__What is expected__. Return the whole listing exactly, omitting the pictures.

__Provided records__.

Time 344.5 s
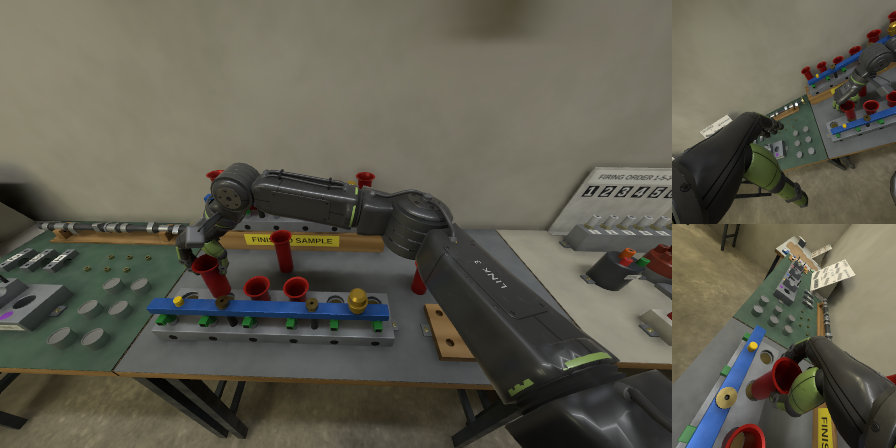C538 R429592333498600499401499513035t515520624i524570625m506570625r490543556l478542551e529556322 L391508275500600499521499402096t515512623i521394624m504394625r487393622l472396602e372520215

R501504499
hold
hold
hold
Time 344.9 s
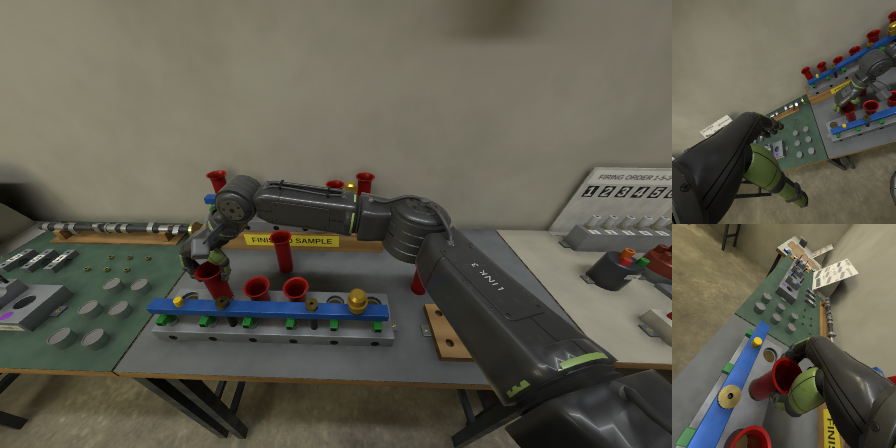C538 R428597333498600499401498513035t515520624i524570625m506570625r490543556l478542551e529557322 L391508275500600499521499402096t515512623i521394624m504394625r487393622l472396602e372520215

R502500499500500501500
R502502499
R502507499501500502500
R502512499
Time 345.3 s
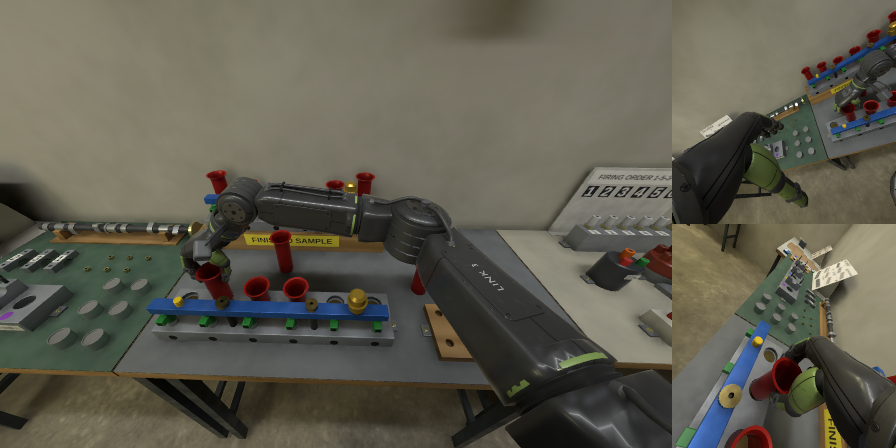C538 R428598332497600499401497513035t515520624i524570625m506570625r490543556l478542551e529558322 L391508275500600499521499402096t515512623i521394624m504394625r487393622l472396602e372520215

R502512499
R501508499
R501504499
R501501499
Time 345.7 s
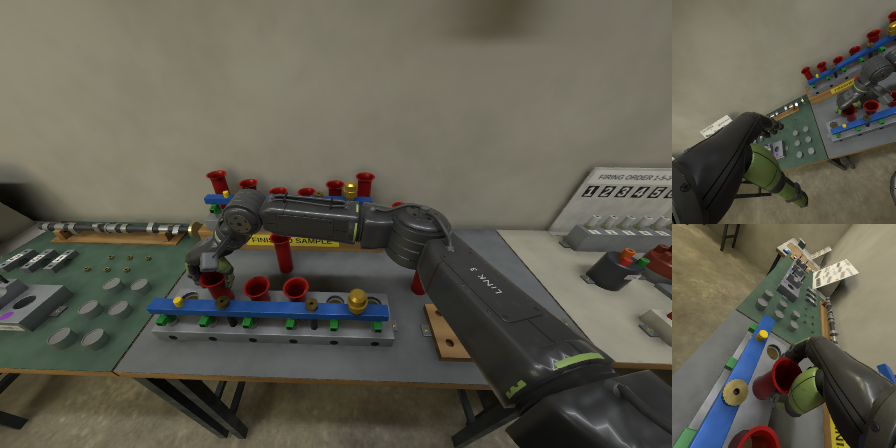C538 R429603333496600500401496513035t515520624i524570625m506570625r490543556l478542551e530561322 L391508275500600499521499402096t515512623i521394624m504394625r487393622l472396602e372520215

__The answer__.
Time 344.5 s
C538 R429592333498600499401499513035t515520624i524570625m506570625r490543556l478542551e529556322 L391508275500600499521499402096t515512623i521394624m504394625r487393622l472396602e372520215

R501504499
hold
hold
hold
Time 344.9 s
C538 R428597333498600499401498513035t515520624i524570625m506570625r490543556l478542551e529557322 L391508275500600499521499402096t515512623i521394624m504394625r487393622l472396602e372520215

R502500499500500501500
R502502499
R502507499501500502500
R502512499
Time 345.3 s
C538 R428598332497600499401497513035t515520624i524570625m506570625r490543556l478542551e529558322 L391508275500600499521499402096t515512623i521394624m504394625r487393622l472396602e372520215

R502512499
R501508499
R501504499
R501501499
Time 345.7 s
C538 R429603333496600500401496513035t515520624i524570625m506570625r490543556l478542551e530561322 L391508275500600499521499402096t515512623i521394624m504394625r487393622l472396602e372520215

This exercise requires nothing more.